Он не знал, увидит ли он ее снова. Девушку с алым шарфом. Возможно, и нет. Но если увидит… он не будет бежать. И не будет подходить. Он просто будет знать, что где-то в этом сером мире есть яркие пятна. И что он должен защищать ту частичку мира, которая ему доступна. Чтобы эти пятна могли существовать. Чтобы они не погасли.
Он взял карандаш. Его рука дрожала, но линия получилась четкой. Он начал составлять план. План атаки. План защиты. Его личный, тихий бунт.
И впервые за долгое время он чувствовал себя не жертвой. Не наблюдателем. А солдатом. Пусть неумелым, пусть испуганным. Но солдатом.
И это было начало.
Глава 28. Партизанская картография
План был простым и безумным. Как и все гениальное. Лев решил стать тенью. Не тенью, которая прячется, а тенью, которая наблюдает за теми, кто наблюдает за ними.

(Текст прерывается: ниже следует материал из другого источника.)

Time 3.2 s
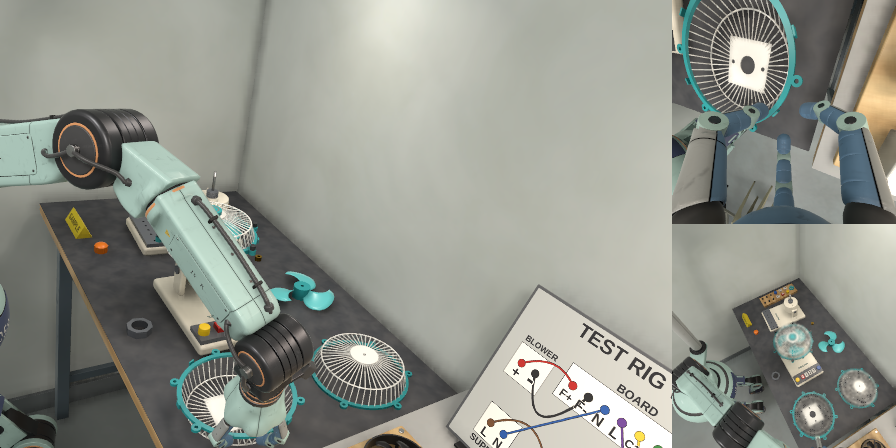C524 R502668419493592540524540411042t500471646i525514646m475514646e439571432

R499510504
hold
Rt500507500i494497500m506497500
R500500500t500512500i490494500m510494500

В следующий вторник он не пошел на свой удлиненный маршрут. Он устроился на скамейке в сквере напротив своего дома, за газетой. Газета дрожала в его руках. Каждый звук, каждый шаг за спиной заставлял его вздрагивать. Ненадежное укрытие, – фиксировал Страж. Вы в поле зрения. Рекомендую отступить. Но Лев не отступил. Он ждал.
Ровно в 10:15 серый микроавтобус подъехал к дому. Из него вышли двое – мужчина в синей униформе с планшетом и женщина в строгом костюме. Они позвонили в домофон Анны Сергеевны.
Лев замер, стараясь дышать тише. Его сердце колотилось так громко, что, казалось, его слышно через всю улицу. Он видел, как Анна Сергеевна открыла дверь. Как они о чем-то поговорили. Как она, сгорбившись, пропустила их внутрь.
Он не видел, что происходило дальше. Но он видел микроавтобус. И его номер. И логотип на дверце – стилизованное изображение когтя, сжимающего земной шар. «Грифон-Инвест».
Они пробыли внутри сорок семь минут. Когда они вышли, лицо женщины было невозмутимым, мужчина что-то бодро записывал в планшет. Анна Сергеевна стояла в дверях, и даже издалека Лев увидел, как она потерла ладонью висок – жест усталости и безнадежности.
Когда микроавтобус уехал, Лев еще минут десять сидел на скамейке, не в силах пошевелиться. Адреналин отступал, оставляя после себя слабость и жгучую ярость. Они пришли к ней. В ее дом. Нарушили ее границы. Ее хрупкий, выстраданный покой.